Review: Edge of Tomorrow

article-2637334-1E229F2900000578-794_634x669The dazzling actions scenes of Transformers meets the loop in the space-time continuum of Groundhog Day in a perfect blend of heart-pounding action, well-told exposition and occasional touch of humor in Edge of Tomorrow.

Tom Cruise stars as Major William Cage of the United Defense Force, who is involved in the public relations side of an ongoing war with the Mimics, and alien race bent on destroying humanity. After a spat with General Brigham (Brendan Gleeson), Cage is demoted to private and is sent off to England as a ground troop in a large scale invasion against the enemy. The invasion proves disastrous, and Cage perishes while killing an unusually large mimic nicknamed an “alpha.” The killing of this alpha traps Cage in a time loop. In one of the loops, he meets Sergeant Rita Vrataski (Emily Blunt), who has experienced a similar fate before, and helps Cage hone his abilities as a fighter. However, each time Cage dies, everything resets, including the memories of everyone around him.

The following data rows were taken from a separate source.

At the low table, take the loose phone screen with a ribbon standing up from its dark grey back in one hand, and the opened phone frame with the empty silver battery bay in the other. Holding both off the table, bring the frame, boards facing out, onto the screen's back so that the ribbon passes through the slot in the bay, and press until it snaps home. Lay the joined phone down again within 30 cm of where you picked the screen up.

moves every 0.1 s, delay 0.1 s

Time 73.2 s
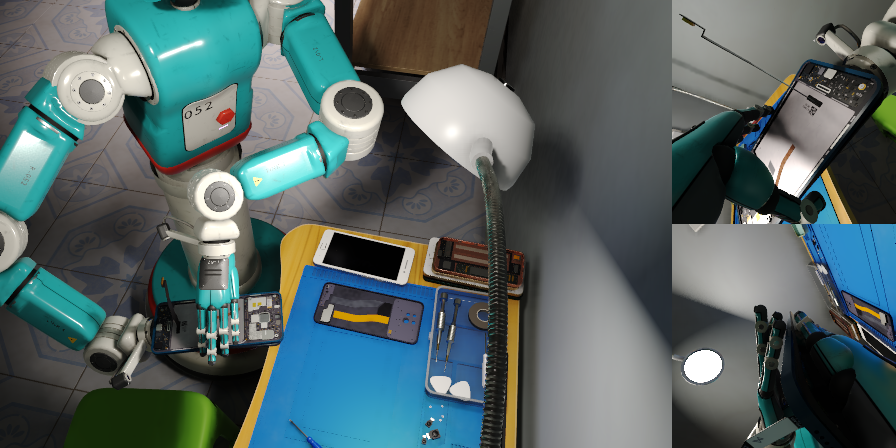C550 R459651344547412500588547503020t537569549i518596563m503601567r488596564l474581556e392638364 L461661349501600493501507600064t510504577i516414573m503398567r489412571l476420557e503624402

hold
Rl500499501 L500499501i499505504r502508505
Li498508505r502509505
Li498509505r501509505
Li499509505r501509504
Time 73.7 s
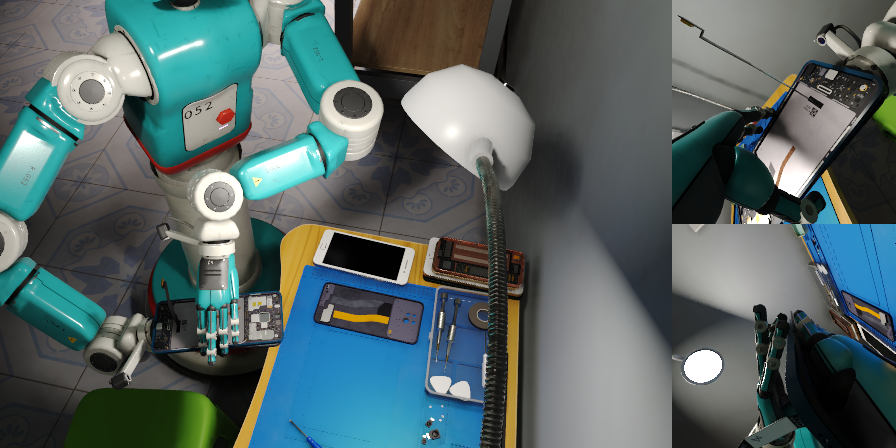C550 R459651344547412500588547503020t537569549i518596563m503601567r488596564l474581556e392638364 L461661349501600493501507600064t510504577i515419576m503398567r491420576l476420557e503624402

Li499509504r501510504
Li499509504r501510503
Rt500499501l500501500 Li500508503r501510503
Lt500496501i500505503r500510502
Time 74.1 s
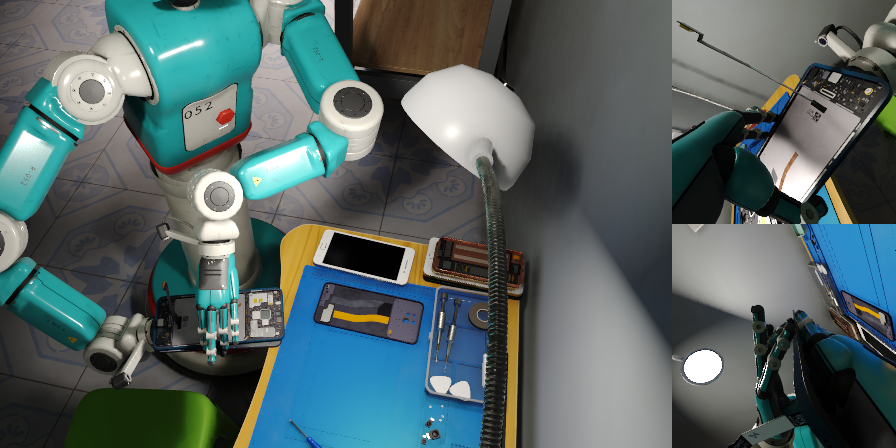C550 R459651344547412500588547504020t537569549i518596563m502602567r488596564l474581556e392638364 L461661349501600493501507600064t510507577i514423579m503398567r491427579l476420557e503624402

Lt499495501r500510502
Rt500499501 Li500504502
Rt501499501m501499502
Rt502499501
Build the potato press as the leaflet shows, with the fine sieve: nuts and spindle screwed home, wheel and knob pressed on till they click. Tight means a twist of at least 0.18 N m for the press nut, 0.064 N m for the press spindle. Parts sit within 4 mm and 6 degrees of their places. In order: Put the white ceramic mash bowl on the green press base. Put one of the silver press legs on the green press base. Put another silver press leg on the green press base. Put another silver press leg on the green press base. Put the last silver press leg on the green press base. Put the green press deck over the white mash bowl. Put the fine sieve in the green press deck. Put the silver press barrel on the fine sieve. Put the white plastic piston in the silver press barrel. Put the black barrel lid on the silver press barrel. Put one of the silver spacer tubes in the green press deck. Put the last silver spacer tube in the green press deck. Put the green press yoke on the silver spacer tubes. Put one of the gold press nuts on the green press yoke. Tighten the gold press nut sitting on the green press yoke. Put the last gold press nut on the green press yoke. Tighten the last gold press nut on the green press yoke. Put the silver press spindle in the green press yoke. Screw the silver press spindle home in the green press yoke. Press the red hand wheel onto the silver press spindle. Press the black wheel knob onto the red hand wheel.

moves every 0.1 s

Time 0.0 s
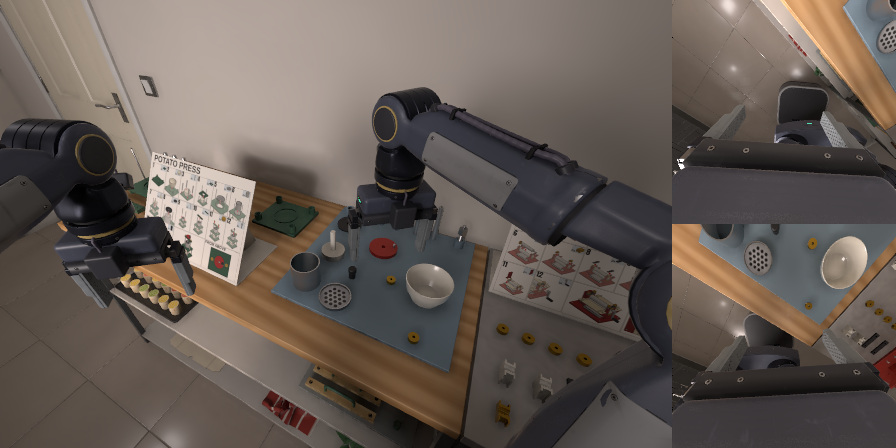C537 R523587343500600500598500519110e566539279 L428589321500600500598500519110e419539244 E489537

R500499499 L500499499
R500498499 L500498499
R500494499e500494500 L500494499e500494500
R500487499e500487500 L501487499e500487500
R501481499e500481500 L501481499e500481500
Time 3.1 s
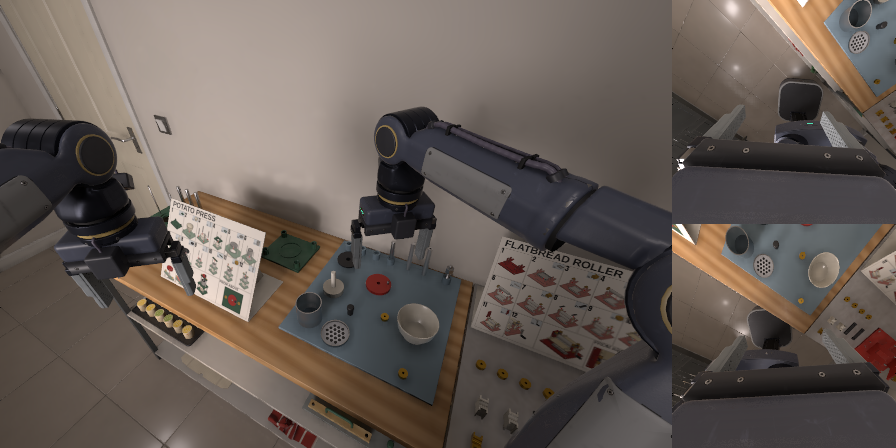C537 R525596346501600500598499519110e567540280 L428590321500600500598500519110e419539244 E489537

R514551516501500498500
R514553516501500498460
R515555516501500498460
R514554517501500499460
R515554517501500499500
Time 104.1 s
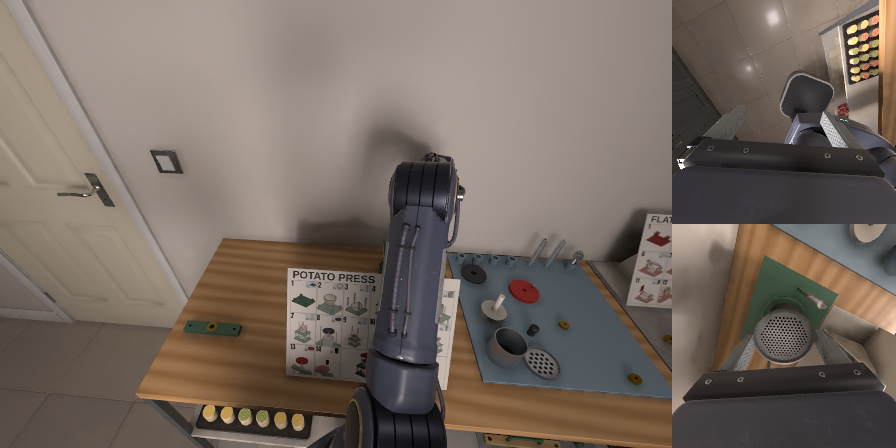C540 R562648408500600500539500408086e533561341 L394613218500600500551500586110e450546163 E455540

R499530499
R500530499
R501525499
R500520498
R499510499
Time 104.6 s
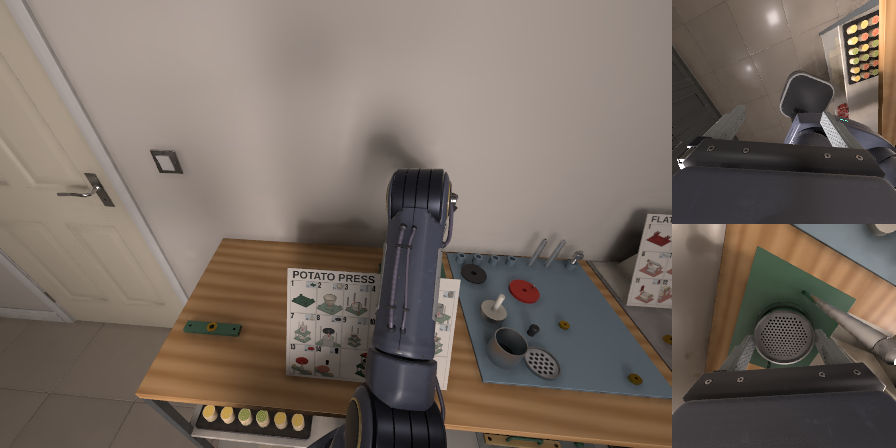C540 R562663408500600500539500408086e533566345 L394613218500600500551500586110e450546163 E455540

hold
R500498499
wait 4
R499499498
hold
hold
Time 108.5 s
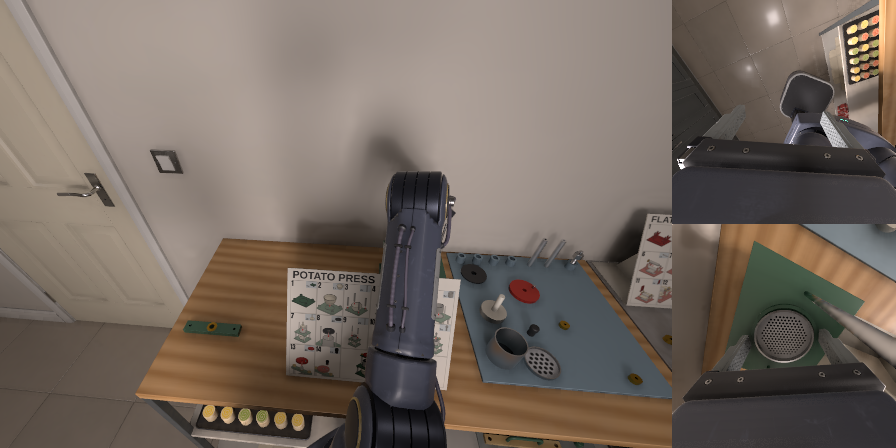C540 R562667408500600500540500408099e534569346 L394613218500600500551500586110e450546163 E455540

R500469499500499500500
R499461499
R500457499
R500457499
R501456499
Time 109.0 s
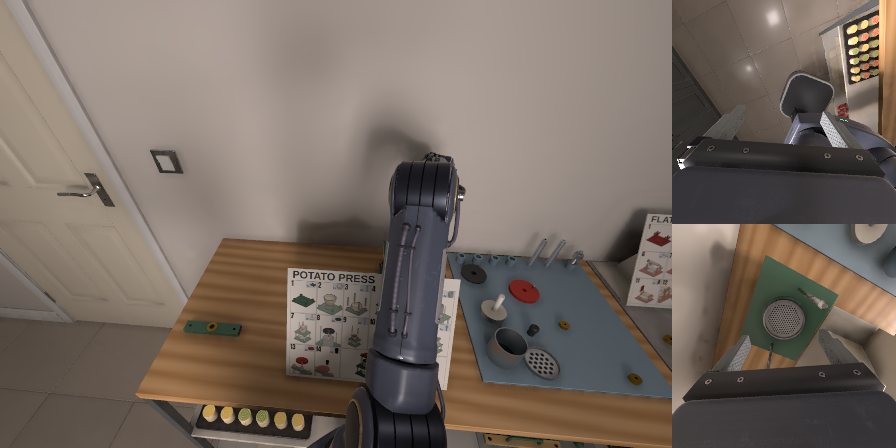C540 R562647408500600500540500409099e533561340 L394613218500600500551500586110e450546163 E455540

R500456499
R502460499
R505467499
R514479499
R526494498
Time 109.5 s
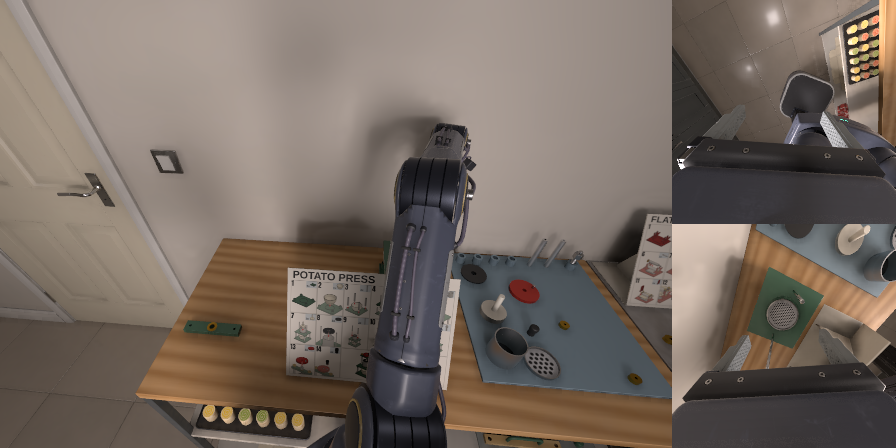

While Cruise headlines the movie, in reality, the film belongs completely to Blunt. She completely steals the show with her portrayal of Vrataski, though I’m torn as to the gender roles portrayed in the film. On the one hand, Vrataski is portrayed as a highly capable soldier, who is far superior in combat skills to Cage in the early part of the film. She is the one who needs to train and protect a clumsy and mostly inept Cage. On the battlefield, she is ruthless and calculating in her utter dismantling of the enemy, in sharp contrast to societal ideals of women being too fragile for war. But Vrataski still reminds me of Trinity from the Matrix. Though Trinity was Neo’s superior in both rank and combat skills in the beginning of the trilogy, she ultimately played a back seat to Neo in becoming the “chosen one” to save the human race. Vrataski is at her core essentially the same character, and plays second fiddle to Cage’s abilities by the end. Her character seems to be the new paradigm for feminism in Hollywood: Appease women by scripting strong female leads, but ultimately make the male character superior by movie’s end.

I was also puzzled by the decision to have Vrataski kiss Cage near the conclusion of the film. At that point, Vrataski had only known Cage for roughly 36 hours and had no memory of any of the other loops. If anyone was to make the first move, it would obviously be Cage, who had developed feelings for Vrataski over the many loops he had remembered. The kiss also seems completely out of character for Vrataski, who up until that point is portrayed as a grizzled soldier. That is not to say that Vrataski didn’t have another side to her, but nothing up until that point suggested she would do otherwise. Perhaps one day, a film will portray the female lead in a truly feminist light.

Before I had seen the movie, I read the book it is based off of, All You Need Is Kill by Hiroshi Sakurazaka. The movie for the most part stays true to the book, although I was disappointed with Hollywood’s rewrite of the conclusion. Sakurazaka’s ending was significantly more dark, but falls more in line with what we consider when we think of war. In that version, the main character Keiji Kiriya discovers he has to also kill Vrataski in order to end the loop. The idea of only one person realizing the recurrence of time is a lonely notion. That notion can be even more isolating when you kill the only person who can sympathize with you. Edge of Tomorrow softens and sugar coats this more edgy ending and ends up with fluff.

That isn’t to say that the plot didn’t have its strong points. The danger with movies that loop like this is that the story can get repetitive and stale quickly. But the loops are kept fresh enough with each reset and the plot is pushed along at the right pace. Better yet, the brilliantly executed action scenes are done within the context of the movie instead of being needlessly over the top. The plot is simple enough to absorb quickly yet complex enough to keep us engaged. And for those of you who aren’t fans of Cruise, another benefit to the movie is that he dies at least 20 times throughout the film.